Apache Pulsar is supported Topic Compaction which is a key-based data retention mechanism.
Currently, we retain all null-key messages during topic compaction, which I don't think is necessary because when you use topic compaction, it means that you want to retain the value according to the key, so retaining null-key messages is meaningless.
Additionally, retaining all null-key messages will double the storage cost, and we'll never be able to clean them up since the compacted topic has not supported the retention policy yet.
In summary, I don't think we should retain null-key messages during topic compaction.

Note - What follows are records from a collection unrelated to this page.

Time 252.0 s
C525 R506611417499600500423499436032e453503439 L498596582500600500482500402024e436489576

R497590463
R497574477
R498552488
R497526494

In order to avoid introducing break changes to release version, we need to add a configuration to control whether to retain null-key messages during topic compaction. If the configuration is true, we will retain null-key messages during topic compaction, otherwise, we will not retain null-key messages during topic compaction.
Add config to broker.conf/standalone.conf
topicCompactionRetainNullKey=false
- Make
topicCompactionRetainNullKey=false
default in the 3.2.0. - Cherry-pick it to a branch less than 3.2.0 make
topicCompactionRetainNullKey=true
default. - Delete the configuration
topicCompactionRetainNullKey
in 3.3.0 and don't supply an option to retain null-keys.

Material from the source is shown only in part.